Beaucoup de communication, donc, mais aussi des actes. Google veut remplacer les cookies tiers par des FLoC, pour «Federated Learning of Cohorts». Il s’agit de créer des groupes de personnes selon leurs intérêts, mais de manière anonyme: l’utilisateur n’est plus identifié de façon individuelle, il est inséré dans une cohorte. «C’est très intelligent de la part de Google, poursuit Blaise Reymondin.
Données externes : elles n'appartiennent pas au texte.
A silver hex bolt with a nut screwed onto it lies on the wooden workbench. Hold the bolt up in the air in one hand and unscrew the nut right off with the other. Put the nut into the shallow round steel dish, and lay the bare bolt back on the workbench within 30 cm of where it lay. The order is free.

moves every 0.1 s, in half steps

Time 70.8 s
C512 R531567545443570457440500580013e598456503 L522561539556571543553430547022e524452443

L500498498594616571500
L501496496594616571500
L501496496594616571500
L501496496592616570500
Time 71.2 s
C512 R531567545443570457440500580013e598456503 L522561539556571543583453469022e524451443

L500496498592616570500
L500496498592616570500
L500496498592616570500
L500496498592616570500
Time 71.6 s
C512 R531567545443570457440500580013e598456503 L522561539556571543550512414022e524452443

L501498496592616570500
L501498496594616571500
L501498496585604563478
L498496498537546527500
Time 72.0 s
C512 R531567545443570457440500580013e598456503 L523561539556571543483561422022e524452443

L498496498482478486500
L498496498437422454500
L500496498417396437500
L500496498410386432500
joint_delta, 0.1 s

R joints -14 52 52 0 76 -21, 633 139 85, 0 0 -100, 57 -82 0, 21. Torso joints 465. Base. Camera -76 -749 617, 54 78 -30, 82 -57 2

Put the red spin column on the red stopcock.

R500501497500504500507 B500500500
L’année passée, la société ne parlait pas de ces FLoC. Mais lorsqu’elle a vu que des régies publicitaires concurrentes ont protesté face à la fin prochaine de ces cookies, elle a développé ces cohortes, qu’elle choisit de mettre librement à la disposition de ses rivaux, évitant ainsi le risque de nouvelles accusations pour pratiques anticoncurrentielles.»
Mais cette mesure, si séduisante soit-elle, risque de renforcer la position dominante de Google. En février, alertée par d’autres régies publicitaires, l’autorité britannique de la concurrence ouvrait une enquête contre la multinationale. Et des experts estiment qu’en maîtrisant le développement des FLoC, la société conservera un avantage majeur. Blaise Reymondin voit plus loin. «En réalité, Google n’a plus besoin des cookies tiers. La société sait déjà tout de vous lorsque vous utilisez un smartphone équipé de son système Android. Et souvent, vous vous identifiez avec votre compte Google sur votre ordinateur (avec par exemple Gmail ou Google Maps). Ces informations très précieuses sur vous, seule la société américaine peut les obtenir.»
Apple ira plus loin
Ce débat sur les cookies rejoint celui lancé par Apple sur l’IDFA, l’équivalent, grosso modo, des cookies sur ses iPhone. Dans une prochaine version de son système iOS, Apple demandera explicitement aux utilisateurs s’ils veulent que telle ou telle app crée un profil publicitaire d’eux. Cette annonce avait suscité la colère de Facebook, qui accuse la marque à la pomme de l’empêcher de vendre des publicités personnalisées.
«Là aussi, c’est très malin de la part d’Apple, analyse Blaise Reymondin. Cette société a tout à gagner dans ce combat, puisqu’elle ne tire quasiment aucun profit de la publicité. Sans le dire explicitement, la multinationale veut se différencier des «bad guys» comme Facebook mais aussi de Google, avec qui la compétition est plus évidente. Et je pense que ce n’est que le début, Apple va aller encore beaucoup plus loin dans sa lutte contre le profilage, afin de rendre ses produits plus attractifs encore.»
De son côté, Google n’a pas encore dévoilé ses intentions sur Android. Selon plusieurs sites spécialisés, la société pourrait imiter Apple, mais de manière beaucoup moins restrictive.